Possiamo benissimo dire che la storia non rappresenta una novità perché negli ultimi anni sono numerosi i casi di contestazioni e battaglie contro le interpretazioni che l’Inps dà alle norme previdenziali che fuoriescono dal Parlamento. Stavolta, sotto accusa potrebbe finire anche una interpretazione personale dell’Inps per quanto concerne alcuni contributi utili o meno a centrare l’Ape sociale. Si tratta dei contributi per lavoro all’estero, che sembra che l’Istituto non intenda considerare come utili a raggiungere i requisiti necessari per l’anticipo pensionistico agevolato.

Il salvacondotto

Nella memoria di molti addetti ai lavori e molti lavoratori c’è il salvacondotto o deroga Fornero che dir si voglia, cioè la pensione a 64 anni prevista proprio dalla Legge Fornero. Si tratta di una misura lasciata in vigore proprio dal Ministro Fornero che consentirebbe a lavoratori che hanno particolari requisiti centrati prima dell’avvento della riforma di lasciare il lavoro con le vecchie regole e senza subire i pesanti inasprimenti delle nuove. L’argomento deroga Fornero è tornato in auge per via di una proposta correttiva dell’Onorevole Gnecchi che mirava a correggere alcuni punti del salvacondotto ed a fugare molti dubbi interpretativi da parte dell’Inps. La deroga consente di lasciare il lavoro a 64 anni, se entro il 31 dicembre 2012 si era centrata la quota 97,6.

In pratica, al 31 dicembre 2012, con 60 anni di età e 36 di contributi (valgono le frazioni di anno sia per il requisito anagrafico che contributivo), oppure 61 anni di età e 35 di contributi, con l’aver raggiunto la contestuale quota 97,6, si potrebbe lasciare il lavoro oggi a 64 anni. Per l’Inps bisognava essere al lavoro, quindi sotto contratto al 28 dicembre 2011.

Un paletto o, meglio, una erronea interpretazione dell’Inps, che è stato cancellato da parte del Governo con l’ultima Legge di Bilancio. Adesso la Gnecchi, nel suo DDL che presto sarà discusso in Parlamento, spinge affinché vengano considerati utili anche i contributi figurativi, cosa che l’Inps, con una sua ennesima e personale interpretazione, non considera utili al fine di raggiungere i 35 o 36 anni di contributi necessari.

Come si vede, l’interpretazione dell’istituto di Previdenza, spesso è soggetta a contestazioni più o meno ufficiali.

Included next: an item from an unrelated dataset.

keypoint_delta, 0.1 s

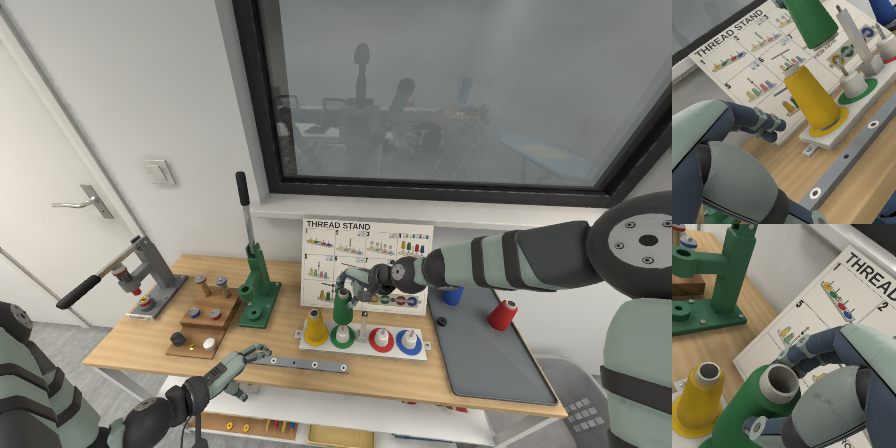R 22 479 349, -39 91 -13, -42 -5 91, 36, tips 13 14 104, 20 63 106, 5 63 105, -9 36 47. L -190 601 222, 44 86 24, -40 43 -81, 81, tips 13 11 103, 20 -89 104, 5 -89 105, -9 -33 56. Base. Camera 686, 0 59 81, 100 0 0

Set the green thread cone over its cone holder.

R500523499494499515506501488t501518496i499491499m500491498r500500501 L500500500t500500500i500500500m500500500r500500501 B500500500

L’Ape ed i contributi esteri

La circolare con la quale l’Inps ha ufficialmente fatto partire l’Ape sociale, la numero 100 del 16 giugno, sottolinea come per raggiungere i contributi necessari per l’Ape sociale non possono essere uniti contributi italiani ed esteri. Una interpretazione restrittiva delle norme che mal si sposa con un’altra novità previdenziale di quest’anno, il cumulo gratuito. Per quest’ultimo, sempre l’Inps conferma come i contributi esteri siano perfettamente cumulabili come fossero stati versati in Italia. Due pesi e due misure che trovano conferma anche se si va a guardare le due grandi sfere previdenziali oggi vigenti, cioè la pensione di vecchiaia e quella di anzianità, o anticipata come si chiama oggi.

Infatti per le due Pensioni, sia che si debba raggiungere i 20 anni di versamenti per la pensione di vecchiaia, che i 42 e 10 mesi utili a quella anticipata, i contributi esteri sono utilizzabili. Adesso, per l’Ape sociale, che è una pensione destinata a soggetti disagiati, per centrare i 30 anni necessari come disoccupati o invalidi, oppure i 36 come lavoratori alle prese con mansioni gravose, sembra che i contributi esteri non siano buoni. Sembra una interpretazione utile solo a ridurre la platea di aventi diritto alla nuova misura. Si attendono sicuramente prese di posizione da parte dei sindacati circa questo aspetto o l’ennesima battaglia parlamentare su misure che spesso, o per volontà del Governo o per interpretazioni dell’Inps, finiscono per creare disparità tra gli stessi lavoratori.